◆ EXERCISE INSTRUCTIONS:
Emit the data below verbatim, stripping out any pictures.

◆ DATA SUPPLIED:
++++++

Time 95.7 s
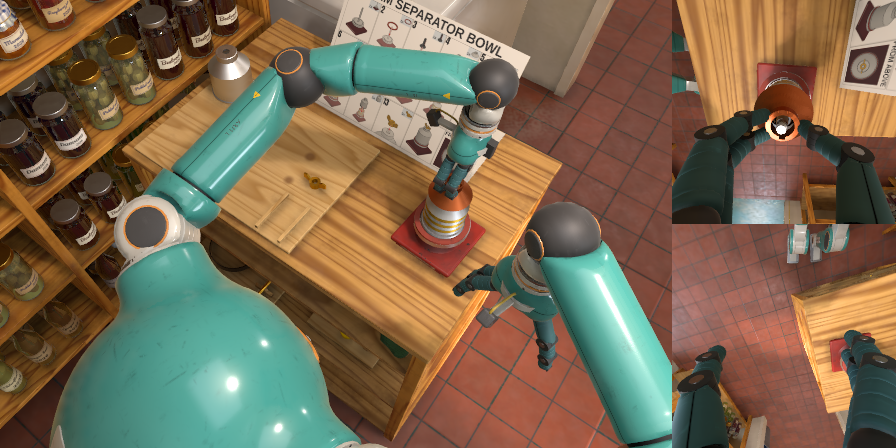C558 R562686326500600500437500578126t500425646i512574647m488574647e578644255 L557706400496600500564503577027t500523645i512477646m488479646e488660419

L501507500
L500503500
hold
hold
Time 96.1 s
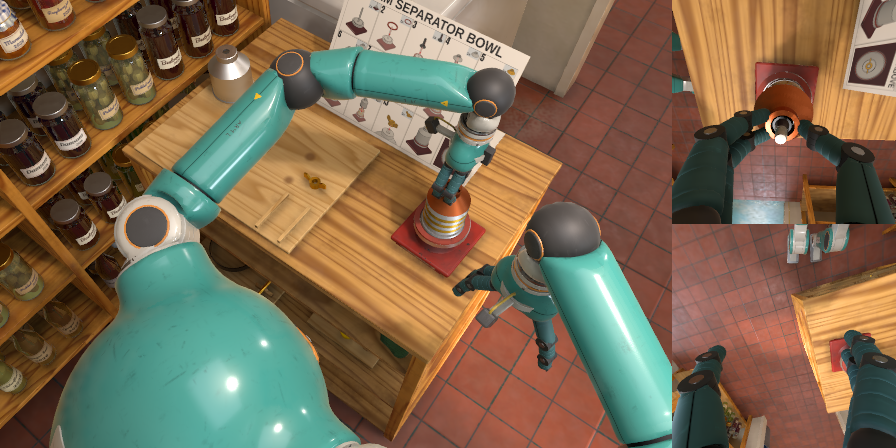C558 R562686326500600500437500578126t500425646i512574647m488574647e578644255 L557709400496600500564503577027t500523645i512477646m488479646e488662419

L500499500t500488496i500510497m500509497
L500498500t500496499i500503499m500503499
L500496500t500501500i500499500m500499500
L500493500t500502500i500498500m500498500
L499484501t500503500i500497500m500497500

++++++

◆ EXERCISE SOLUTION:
Time 95.7 s
C558 R562686326500600500437500578126t500425646i512574647m488574647e578644255 L557706400496600500564503577027t500523645i512477646m488479646e488660419

L501507500
L500503500
hold
hold
Time 96.1 s
C558 R562686326500600500437500578126t500425646i512574647m488574647e578644255 L557709400496600500564503577027t500523645i512477646m488479646e488662419

L500499500t500488496i500510497m500509497
L500498500t500496499i500503499m500503499
L500496500t500501500i500499500m500499500
L500493500t500502500i500498500m500498500
L499484501t500503500i500497500m500497500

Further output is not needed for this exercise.